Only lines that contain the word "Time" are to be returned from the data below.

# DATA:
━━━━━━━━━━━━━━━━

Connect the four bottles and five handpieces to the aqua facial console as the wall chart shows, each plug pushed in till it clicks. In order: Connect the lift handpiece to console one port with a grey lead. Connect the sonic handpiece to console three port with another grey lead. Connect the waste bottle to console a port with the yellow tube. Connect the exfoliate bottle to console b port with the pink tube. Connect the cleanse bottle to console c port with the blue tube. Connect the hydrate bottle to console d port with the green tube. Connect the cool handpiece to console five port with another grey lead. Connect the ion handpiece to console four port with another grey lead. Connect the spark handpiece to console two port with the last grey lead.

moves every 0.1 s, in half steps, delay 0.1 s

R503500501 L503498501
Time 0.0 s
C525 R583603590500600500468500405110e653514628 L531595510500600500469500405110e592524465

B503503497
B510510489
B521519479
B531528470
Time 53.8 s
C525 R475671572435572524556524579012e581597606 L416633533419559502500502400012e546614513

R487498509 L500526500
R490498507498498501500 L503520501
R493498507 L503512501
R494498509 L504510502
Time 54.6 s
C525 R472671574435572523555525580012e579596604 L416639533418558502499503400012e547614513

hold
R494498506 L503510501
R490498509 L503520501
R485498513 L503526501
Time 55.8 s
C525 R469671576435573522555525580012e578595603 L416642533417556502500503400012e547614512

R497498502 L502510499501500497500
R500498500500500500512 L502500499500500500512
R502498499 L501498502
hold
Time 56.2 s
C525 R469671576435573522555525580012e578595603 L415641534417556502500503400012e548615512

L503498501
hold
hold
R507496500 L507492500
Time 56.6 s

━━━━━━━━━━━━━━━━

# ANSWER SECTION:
Time 0.0 s
Time 53.8 s
Time 54.6 s
Time 55.8 s
Time 56.2 s
Time 56.6 s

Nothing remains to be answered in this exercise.